1. Judge Bataillon's opinion in Swan could launch a thousand law review articles, so for now I can only give the highlights. Let me just quote (with citations omitted) from the decision itself:
[I]n reliance on Blakely, the Eighth Circuit Court of Appeals has now found the sentencing guidelines wholly unconstitutional. United States v. Mooney.... Under principles of stare decisis, decisions of the Eighth Circuit Court of Appeals have precedential value and must be followed by the district courts within the Eighth Circuit. Nevertheless, the court finds it is not bound to follow Mooney at this time, since the appeals court decision is not yet final.
Stare decisis is similar to the doctrines of res judicata and collateral estoppel, which require a final judgment, although stare decisis does not draw its force from the policy that protects final judgments. Instead, stare decisis stems from the principles of stability and equal treatment underlying the orderly development of legal doctrine. In circumstances such as these, the court finds that principles of stare decisis require restraint in the use, as precedent, of a decision that is not yet final.
[U]ntil the mandate in Mooney issues, this court is not obliged to follow the dictates of the Mooney decision. Until such time as the Mooney decision becomes a final judgment accorded precedential effect, this court is compelled to apply its own understanding of the Supreme Court’s holding in Blakely. This court remains convinced that the proper reading of Blakely would allow a court to follow the guidelines as long as factors increasing the "maximum," as defined in Blakely, are charged in the indictment and either admitted or submitted to a jury (or the court if a jury is waived) under the standard of proof beyond a reasonable doubt. See United States v. Terrell, No. 2004 WL 1661018 (D. Neb. July 22, 2004).
The court believes the Eighth Circuit’s adoption of U.S. District Judge Cassell’s rationale as set forth in Croxford, 2004 WL 1521560 at *12-13, is untenable and may not withstand scrutiny on review.
There is a lot more important reasoning in the Swan opinion, but this discussion of stare decisis and the statement that "this court is compelled to apply its own understanding" of Blakely leaves me (pleasantly) gobsmacked.
2. Though less startling and clearly less thoughtful, perhaps no less important is this footnote from a per curiam Fourth Circuit decision in Smith.

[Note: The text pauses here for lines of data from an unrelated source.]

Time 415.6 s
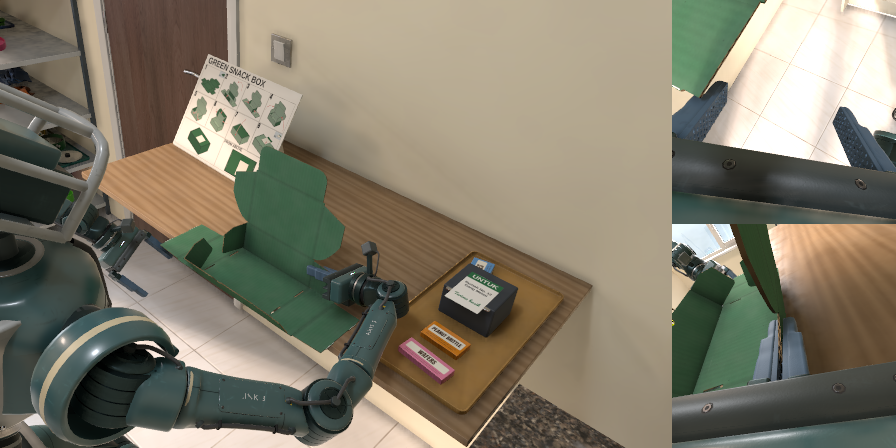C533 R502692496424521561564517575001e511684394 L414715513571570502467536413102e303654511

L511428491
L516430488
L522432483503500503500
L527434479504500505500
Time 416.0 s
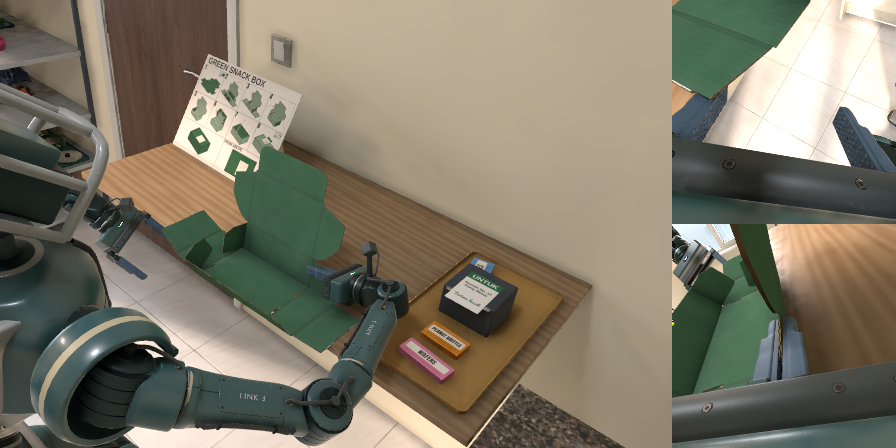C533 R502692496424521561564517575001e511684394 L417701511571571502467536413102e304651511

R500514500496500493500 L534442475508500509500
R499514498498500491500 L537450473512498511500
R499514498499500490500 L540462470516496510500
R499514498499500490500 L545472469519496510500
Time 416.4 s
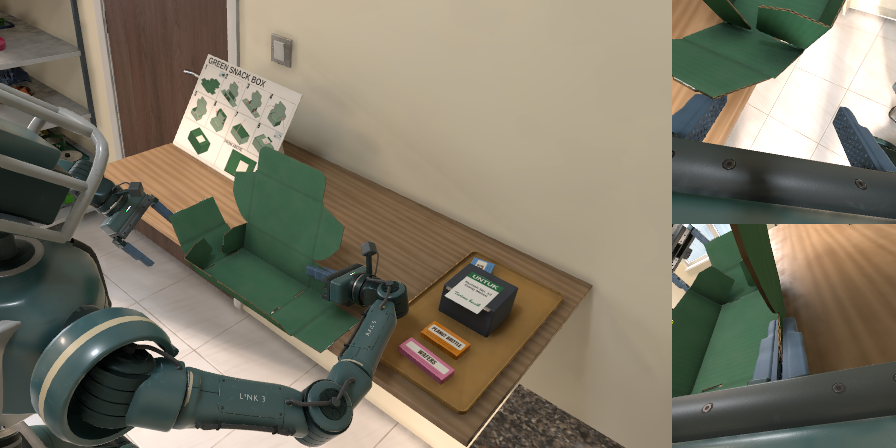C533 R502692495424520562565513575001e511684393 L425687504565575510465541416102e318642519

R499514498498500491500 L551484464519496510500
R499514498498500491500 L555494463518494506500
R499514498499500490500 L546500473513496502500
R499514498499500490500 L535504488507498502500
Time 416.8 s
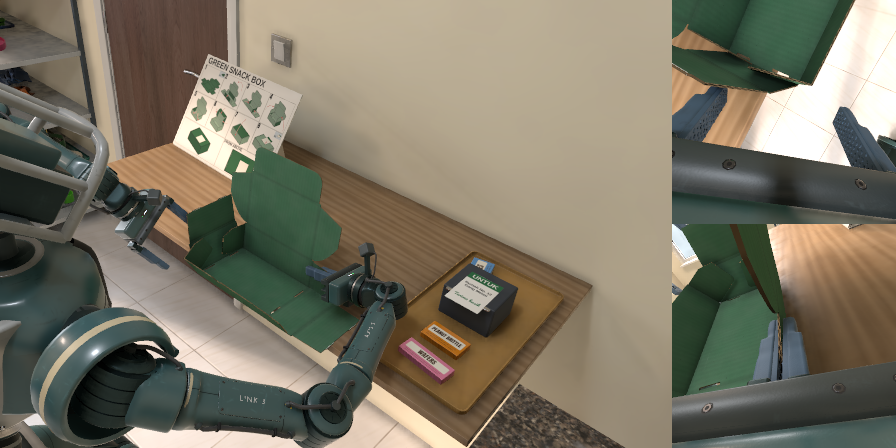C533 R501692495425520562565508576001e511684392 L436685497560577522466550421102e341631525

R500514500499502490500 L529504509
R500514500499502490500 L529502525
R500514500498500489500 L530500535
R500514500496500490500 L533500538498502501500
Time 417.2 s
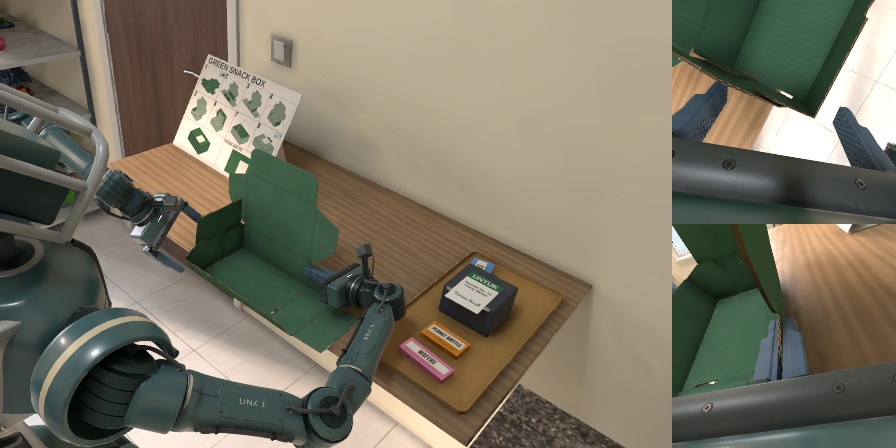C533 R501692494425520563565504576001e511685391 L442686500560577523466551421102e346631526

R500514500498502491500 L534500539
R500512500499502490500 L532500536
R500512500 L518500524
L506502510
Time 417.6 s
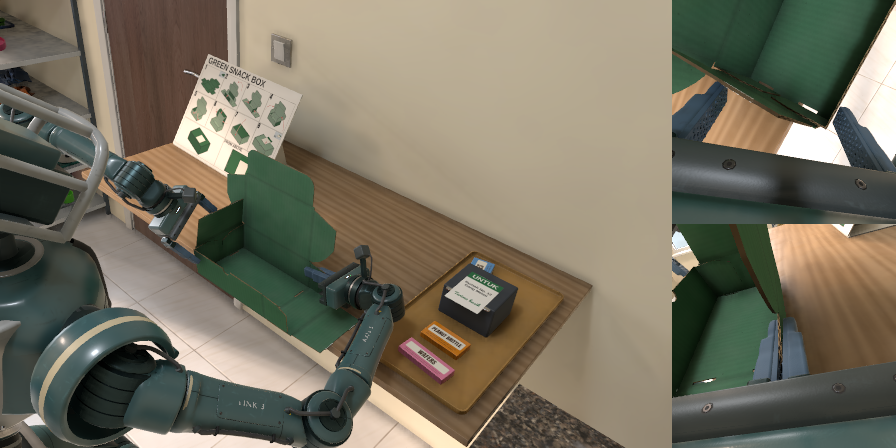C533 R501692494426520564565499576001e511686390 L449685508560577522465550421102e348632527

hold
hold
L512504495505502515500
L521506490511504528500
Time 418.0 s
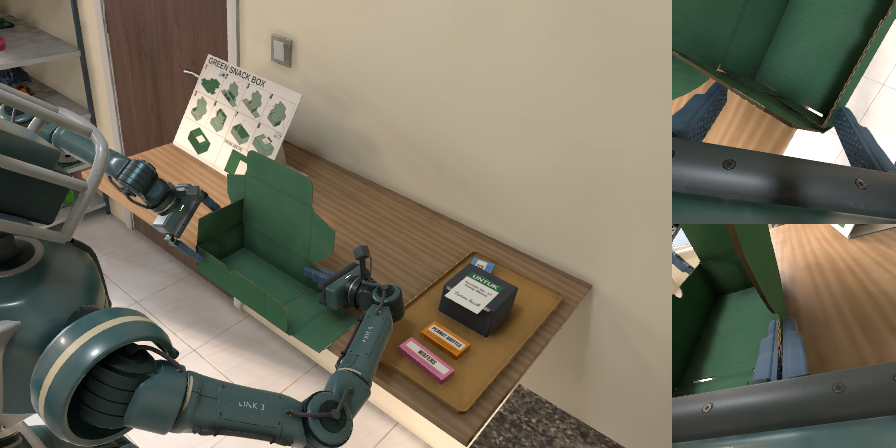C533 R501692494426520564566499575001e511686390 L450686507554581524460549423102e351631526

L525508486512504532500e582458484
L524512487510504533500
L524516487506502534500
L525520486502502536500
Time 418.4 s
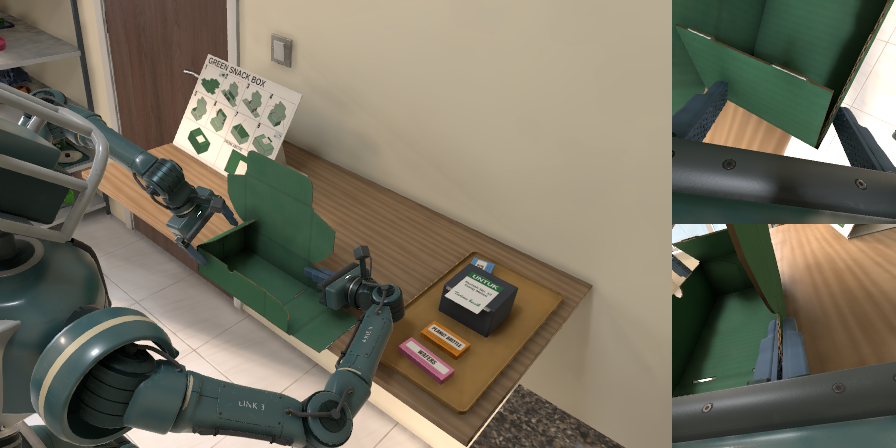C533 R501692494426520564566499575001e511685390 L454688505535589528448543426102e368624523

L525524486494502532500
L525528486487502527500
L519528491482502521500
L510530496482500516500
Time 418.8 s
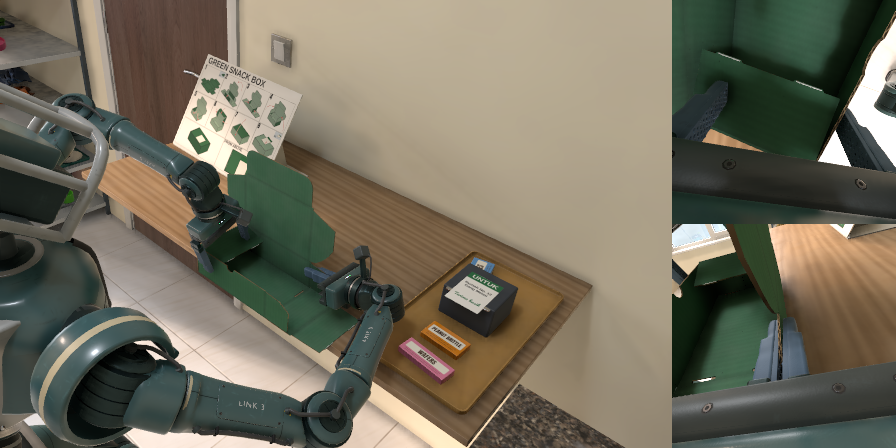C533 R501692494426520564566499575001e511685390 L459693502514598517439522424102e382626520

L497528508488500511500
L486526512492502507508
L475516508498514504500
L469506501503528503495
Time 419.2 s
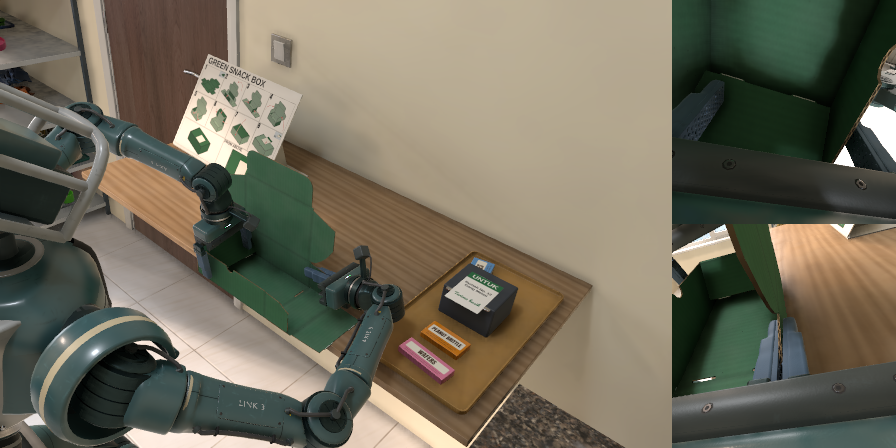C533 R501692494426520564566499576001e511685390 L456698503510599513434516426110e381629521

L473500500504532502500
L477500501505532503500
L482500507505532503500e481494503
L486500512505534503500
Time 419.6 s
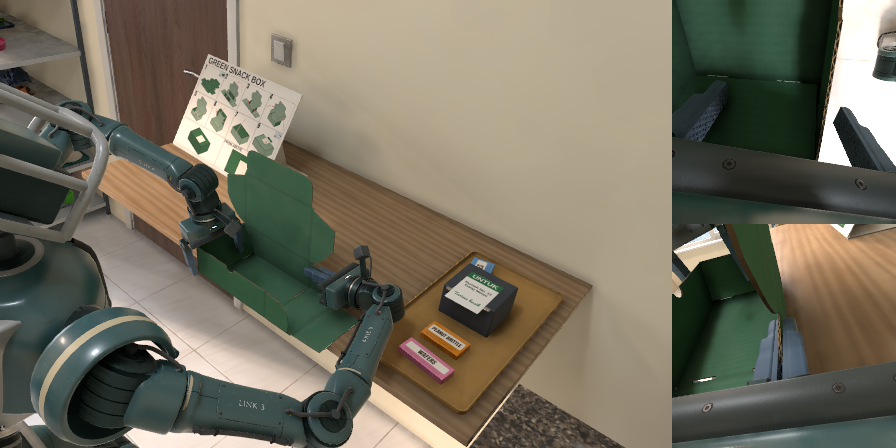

Issued the day after the Fourth Circuit's en banc order in Hammoud telling its district courts to follow the federal guidelines (while also recommending the imposition of backup sentences (background here)), here's what the Fourth Circuit's Smith decision says in a concluding footnote:
In a motion to remand filed July 16, 2004, Smith, through counsel, requests that her case be remanded so that the district court can have the opportunity to rehear the sentencing issue in her case in light of Blakely. Because we vacate Smith's sentence here and remand for resentencing, we leave to the district court in the first instance the application of Blakely, if any, in the determination of Smith's sentence. Accordingly, the motion to remand, opposed by the government in its response filed July 23, 2004, is denied as moot.Smith, 2004 WL 1729821 at n.3 (emphasis added). Huh??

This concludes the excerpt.